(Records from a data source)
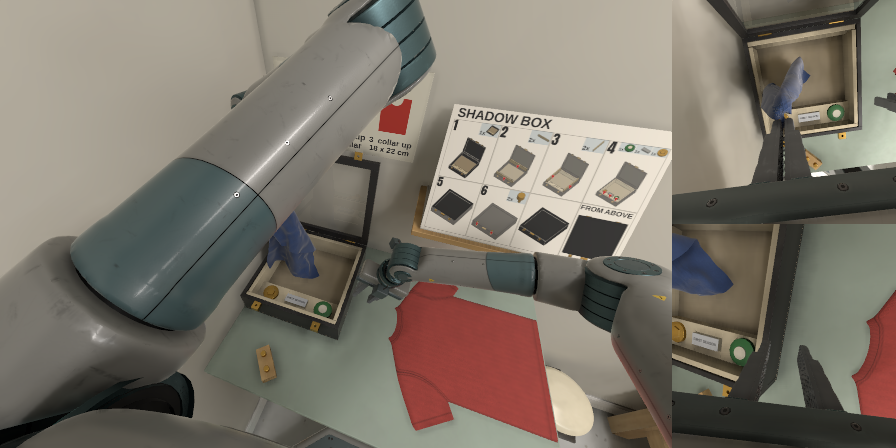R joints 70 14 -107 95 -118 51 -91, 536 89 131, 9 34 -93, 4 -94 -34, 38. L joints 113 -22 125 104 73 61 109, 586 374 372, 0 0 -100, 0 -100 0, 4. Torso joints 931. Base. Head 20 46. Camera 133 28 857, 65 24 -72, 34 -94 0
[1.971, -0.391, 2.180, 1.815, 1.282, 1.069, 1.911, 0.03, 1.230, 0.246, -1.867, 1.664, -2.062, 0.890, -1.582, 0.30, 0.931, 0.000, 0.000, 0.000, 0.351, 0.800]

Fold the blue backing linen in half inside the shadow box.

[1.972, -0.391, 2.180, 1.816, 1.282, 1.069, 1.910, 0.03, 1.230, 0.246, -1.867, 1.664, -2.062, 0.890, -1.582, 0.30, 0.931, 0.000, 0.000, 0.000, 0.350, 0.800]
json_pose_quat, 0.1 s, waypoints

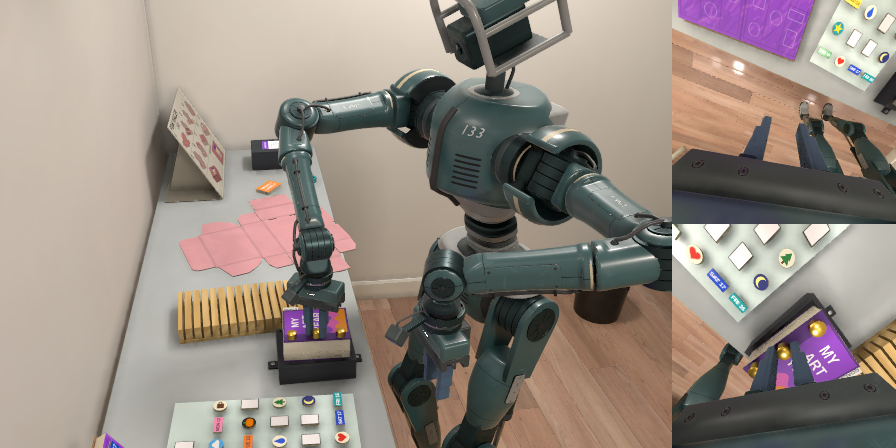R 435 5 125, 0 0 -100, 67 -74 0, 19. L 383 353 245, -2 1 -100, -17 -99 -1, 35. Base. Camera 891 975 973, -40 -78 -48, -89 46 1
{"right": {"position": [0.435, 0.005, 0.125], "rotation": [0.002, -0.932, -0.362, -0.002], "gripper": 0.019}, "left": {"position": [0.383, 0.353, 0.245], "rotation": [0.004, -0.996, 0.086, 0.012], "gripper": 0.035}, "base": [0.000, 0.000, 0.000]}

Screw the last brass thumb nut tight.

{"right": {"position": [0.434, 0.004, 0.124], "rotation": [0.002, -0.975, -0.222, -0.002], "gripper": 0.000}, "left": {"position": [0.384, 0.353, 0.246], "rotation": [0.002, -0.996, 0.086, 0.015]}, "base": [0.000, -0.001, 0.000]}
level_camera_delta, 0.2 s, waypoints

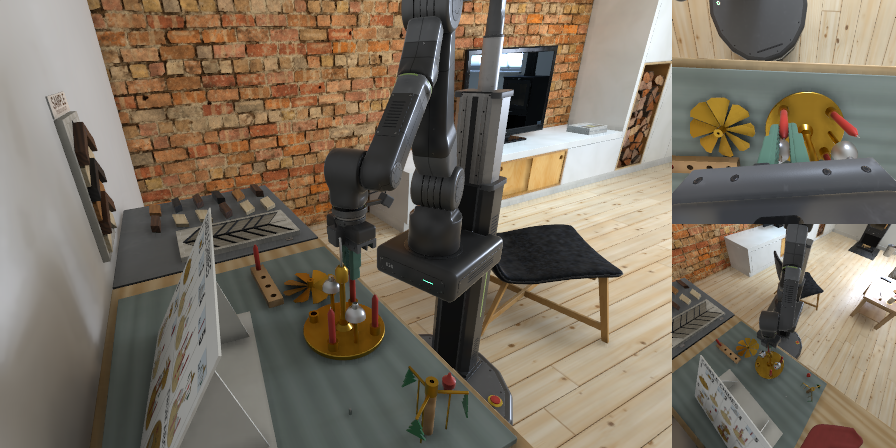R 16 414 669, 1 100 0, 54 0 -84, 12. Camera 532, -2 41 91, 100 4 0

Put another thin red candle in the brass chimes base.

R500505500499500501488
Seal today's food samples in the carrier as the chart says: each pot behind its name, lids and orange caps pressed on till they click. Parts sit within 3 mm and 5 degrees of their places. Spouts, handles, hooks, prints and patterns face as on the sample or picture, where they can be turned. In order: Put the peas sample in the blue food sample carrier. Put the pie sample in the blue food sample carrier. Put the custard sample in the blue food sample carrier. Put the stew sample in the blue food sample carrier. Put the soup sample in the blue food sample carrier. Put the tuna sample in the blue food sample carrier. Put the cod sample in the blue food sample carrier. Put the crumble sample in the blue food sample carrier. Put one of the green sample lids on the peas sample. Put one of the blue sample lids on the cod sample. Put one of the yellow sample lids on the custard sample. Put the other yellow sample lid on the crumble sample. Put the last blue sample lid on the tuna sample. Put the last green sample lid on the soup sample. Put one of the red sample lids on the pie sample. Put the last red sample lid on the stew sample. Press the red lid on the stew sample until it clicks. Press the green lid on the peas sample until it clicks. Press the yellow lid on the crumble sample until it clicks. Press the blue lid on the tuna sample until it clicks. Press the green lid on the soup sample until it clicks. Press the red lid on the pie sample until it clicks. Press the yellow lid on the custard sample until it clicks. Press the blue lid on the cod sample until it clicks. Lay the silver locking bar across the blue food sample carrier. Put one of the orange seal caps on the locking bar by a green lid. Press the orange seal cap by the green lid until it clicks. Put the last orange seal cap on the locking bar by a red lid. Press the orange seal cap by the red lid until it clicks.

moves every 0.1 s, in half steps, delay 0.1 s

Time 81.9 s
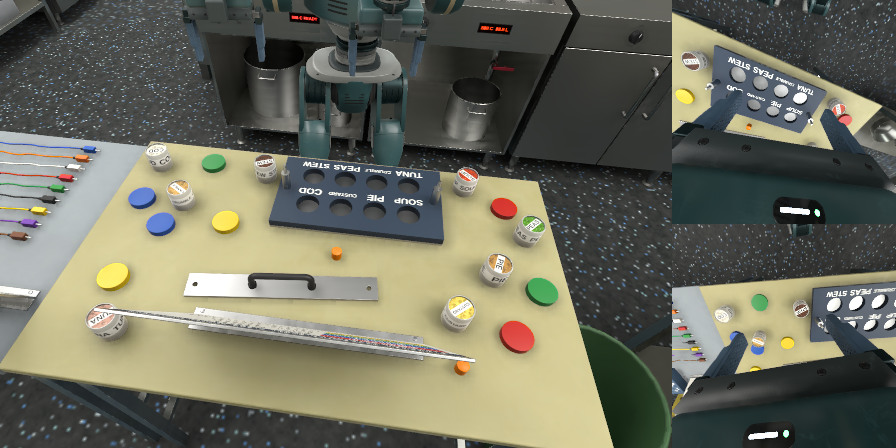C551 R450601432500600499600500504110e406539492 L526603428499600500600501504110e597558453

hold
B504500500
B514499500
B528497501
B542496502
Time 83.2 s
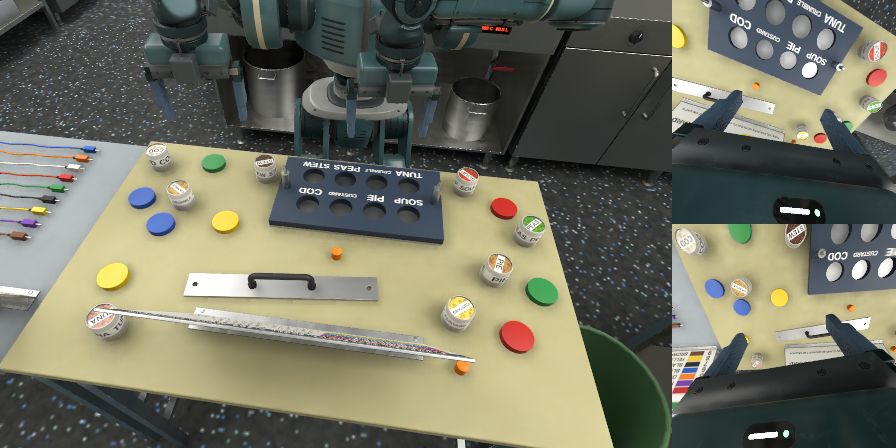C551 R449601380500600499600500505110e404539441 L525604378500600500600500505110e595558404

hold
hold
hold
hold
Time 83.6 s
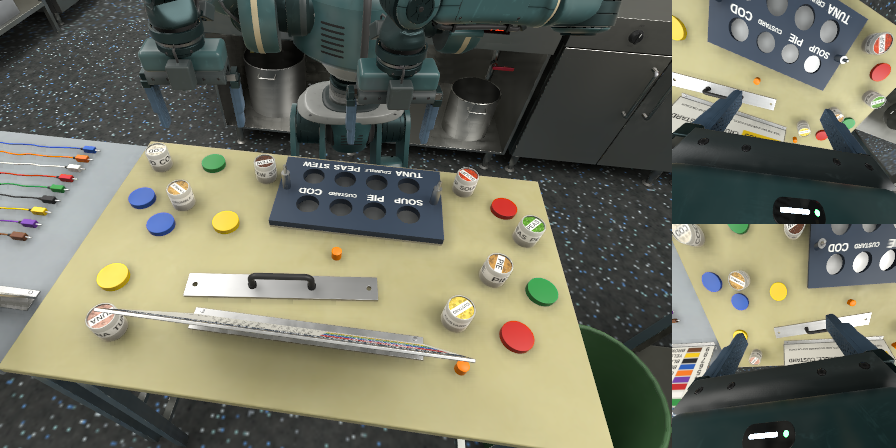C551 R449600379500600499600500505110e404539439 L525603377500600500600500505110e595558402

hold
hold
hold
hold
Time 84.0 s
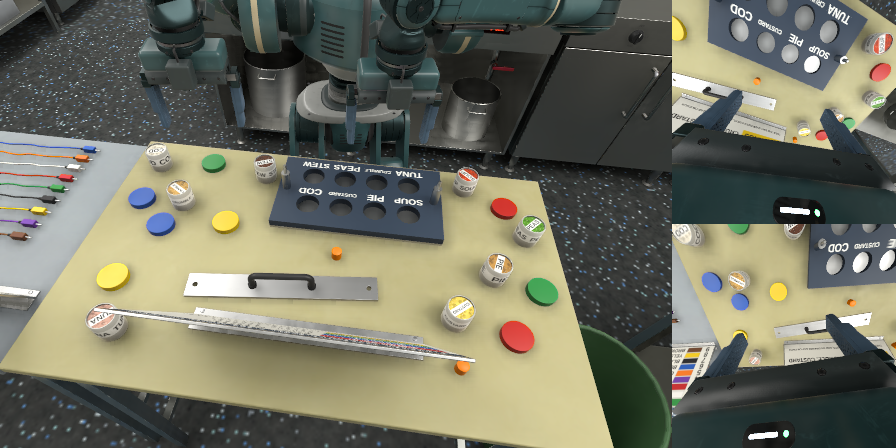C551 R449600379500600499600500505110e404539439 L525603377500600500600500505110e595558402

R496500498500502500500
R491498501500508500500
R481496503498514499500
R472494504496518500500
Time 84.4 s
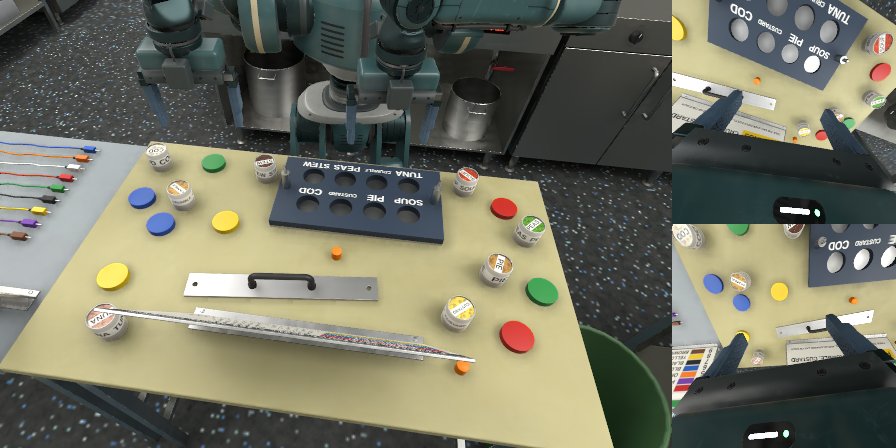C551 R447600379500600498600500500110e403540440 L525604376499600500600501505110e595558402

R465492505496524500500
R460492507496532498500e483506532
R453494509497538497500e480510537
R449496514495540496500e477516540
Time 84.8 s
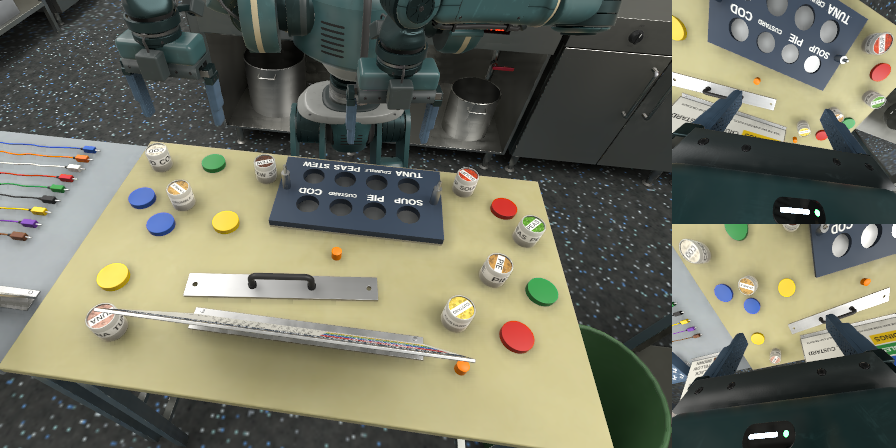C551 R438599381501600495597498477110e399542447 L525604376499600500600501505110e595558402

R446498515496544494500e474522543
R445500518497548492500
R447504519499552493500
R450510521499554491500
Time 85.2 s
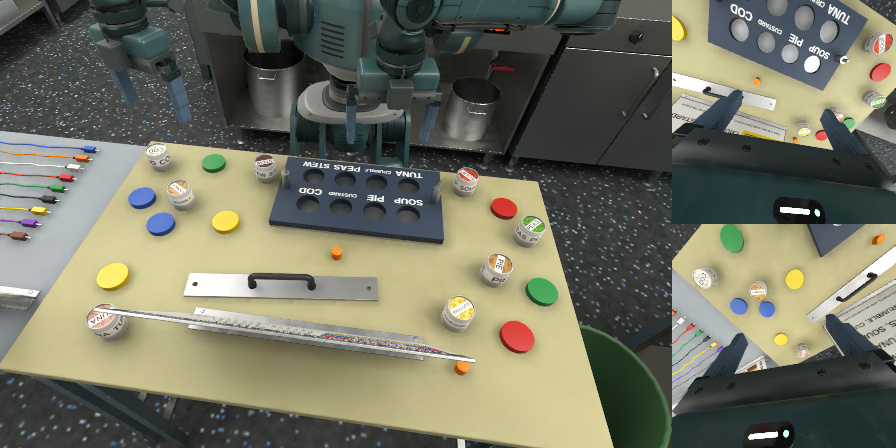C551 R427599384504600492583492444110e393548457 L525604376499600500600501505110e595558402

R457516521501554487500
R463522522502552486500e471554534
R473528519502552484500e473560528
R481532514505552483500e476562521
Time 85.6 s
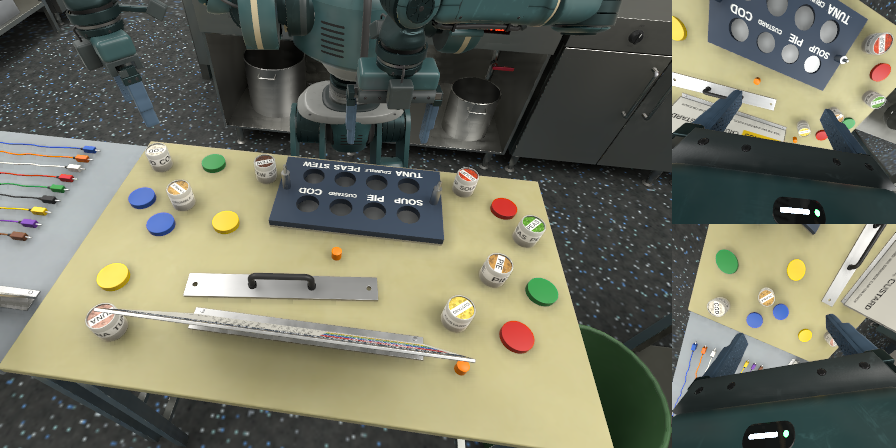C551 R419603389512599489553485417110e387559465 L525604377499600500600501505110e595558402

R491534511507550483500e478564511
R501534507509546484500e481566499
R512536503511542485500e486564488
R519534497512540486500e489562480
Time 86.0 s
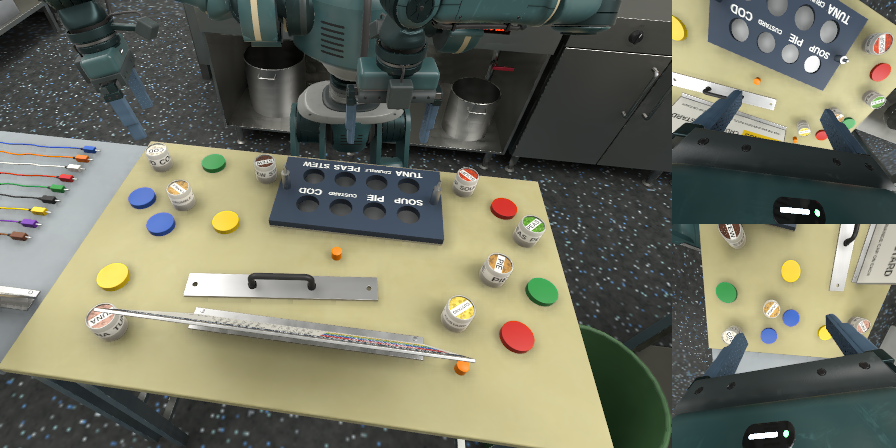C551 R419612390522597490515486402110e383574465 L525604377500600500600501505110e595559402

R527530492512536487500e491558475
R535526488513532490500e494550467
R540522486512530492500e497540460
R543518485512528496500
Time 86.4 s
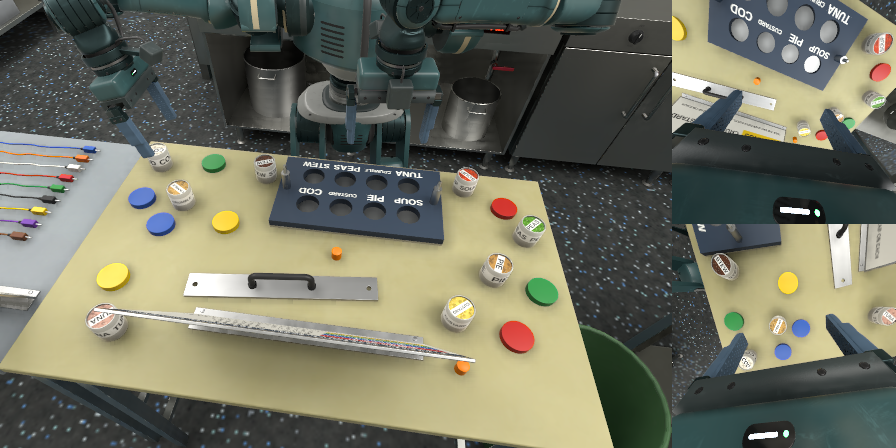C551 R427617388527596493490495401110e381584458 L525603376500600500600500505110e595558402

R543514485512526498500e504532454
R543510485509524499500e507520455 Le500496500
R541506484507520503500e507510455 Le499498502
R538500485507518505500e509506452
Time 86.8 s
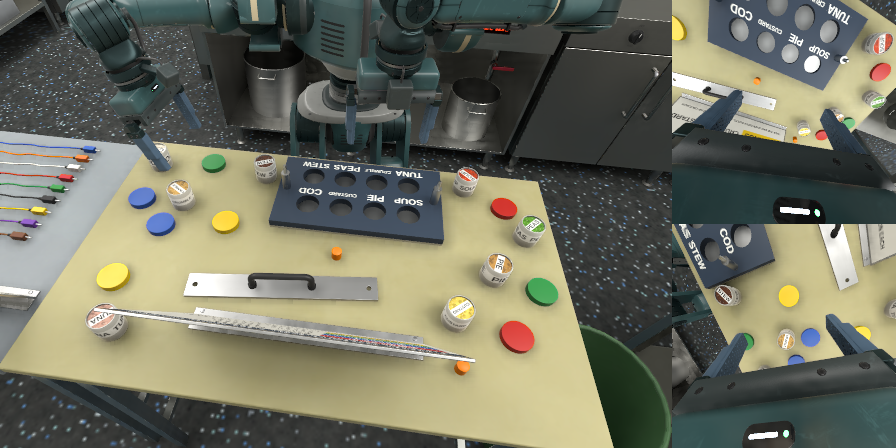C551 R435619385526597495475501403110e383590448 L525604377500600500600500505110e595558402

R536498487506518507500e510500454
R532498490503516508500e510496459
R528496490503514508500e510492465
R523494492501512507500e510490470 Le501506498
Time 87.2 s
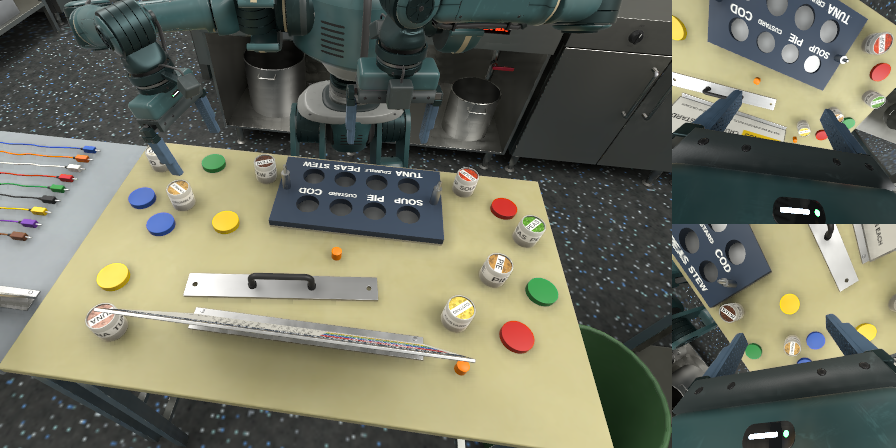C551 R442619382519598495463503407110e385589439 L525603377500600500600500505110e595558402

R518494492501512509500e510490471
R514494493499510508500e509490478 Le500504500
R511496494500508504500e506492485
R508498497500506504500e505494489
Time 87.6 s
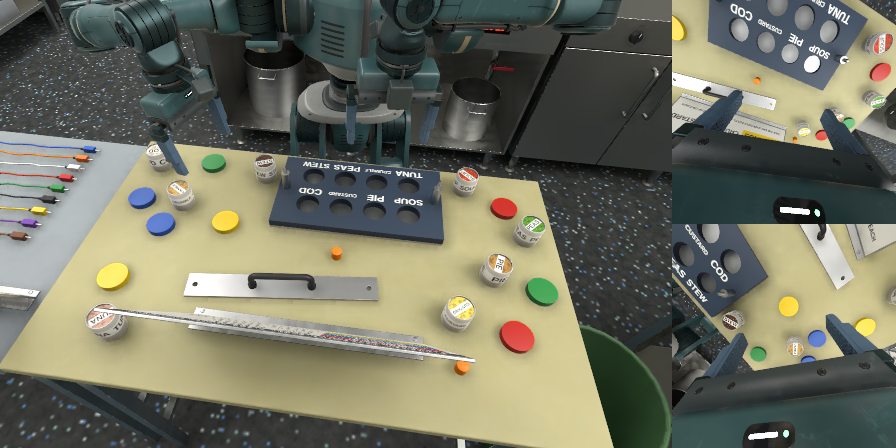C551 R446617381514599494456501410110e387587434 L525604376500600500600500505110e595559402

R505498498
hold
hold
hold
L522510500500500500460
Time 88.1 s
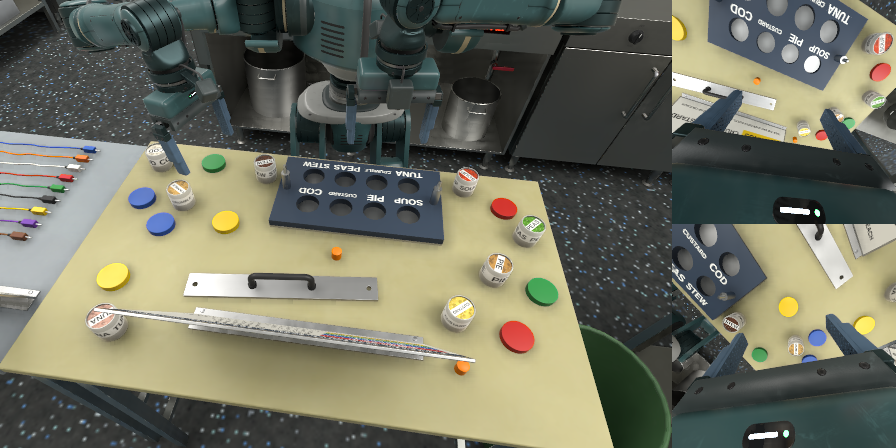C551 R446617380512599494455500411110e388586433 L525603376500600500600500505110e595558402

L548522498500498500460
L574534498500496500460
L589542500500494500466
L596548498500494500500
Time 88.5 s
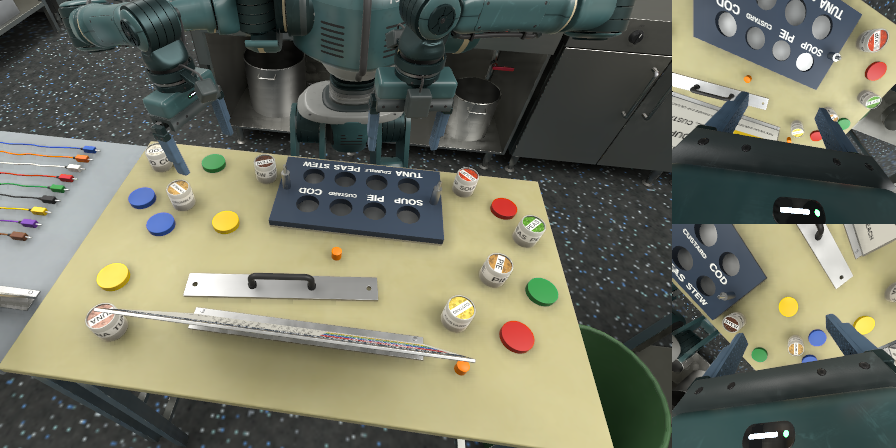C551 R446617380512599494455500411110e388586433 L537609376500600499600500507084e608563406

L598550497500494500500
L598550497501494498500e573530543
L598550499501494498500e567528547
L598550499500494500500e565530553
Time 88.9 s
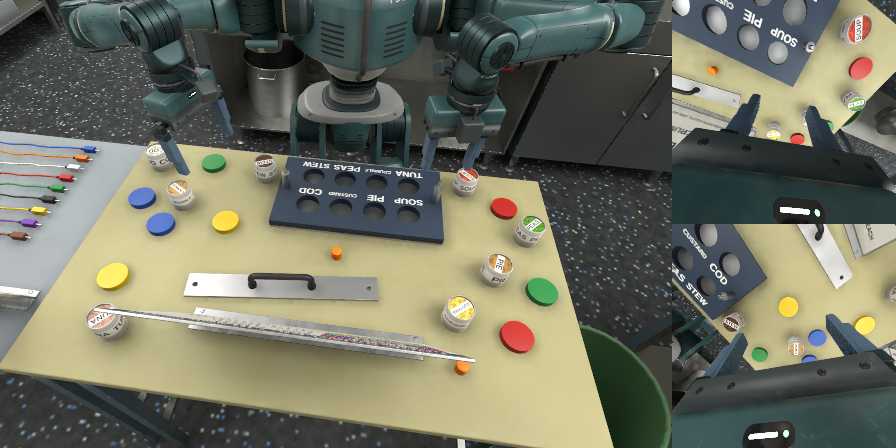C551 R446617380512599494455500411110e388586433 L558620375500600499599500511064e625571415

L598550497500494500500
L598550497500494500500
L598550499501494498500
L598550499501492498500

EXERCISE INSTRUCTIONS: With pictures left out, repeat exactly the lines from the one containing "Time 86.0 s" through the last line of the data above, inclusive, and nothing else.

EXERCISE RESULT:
Time 86.0 s
C551 R419612390522597490515486402110e383574465 L525604377500600500600501505110e595559402

R527530492512536487500e491558475
R535526488513532490500e494550467
R540522486512530492500e497540460
R543518485512528496500
Time 86.4 s
C551 R427617388527596493490495401110e381584458 L525603376500600500600500505110e595558402

R543514485512526498500e504532454
R543510485509524499500e507520455 Le500496500
R541506484507520503500e507510455 Le499498502
R538500485507518505500e509506452
Time 86.8 s
C551 R435619385526597495475501403110e383590448 L525604377500600500600500505110e595558402

R536498487506518507500e510500454
R532498490503516508500e510496459
R528496490503514508500e510492465
R523494492501512507500e510490470 Le501506498
Time 87.2 s
C551 R442619382519598495463503407110e385589439 L525603377500600500600500505110e595558402

R518494492501512509500e510490471
R514494493499510508500e509490478 Le500504500
R511496494500508504500e506492485
R508498497500506504500e505494489
Time 87.6 s
C551 R446617381514599494456501410110e387587434 L525604376500600500600500505110e595559402

R505498498
hold
hold
hold
L522510500500500500460
Time 88.1 s
C551 R446617380512599494455500411110e388586433 L525603376500600500600500505110e595558402

L548522498500498500460
L574534498500496500460
L589542500500494500466
L596548498500494500500
Time 88.5 s
C551 R446617380512599494455500411110e388586433 L537609376500600499600500507084e608563406

L598550497500494500500
L598550497501494498500e573530543
L598550499501494498500e567528547
L598550499500494500500e565530553
Time 88.9 s
C551 R446617380512599494455500411110e388586433 L558620375500600499599500511064e625571415

L598550497500494500500
L598550497500494500500
L598550499501494498500
L598550499501492498500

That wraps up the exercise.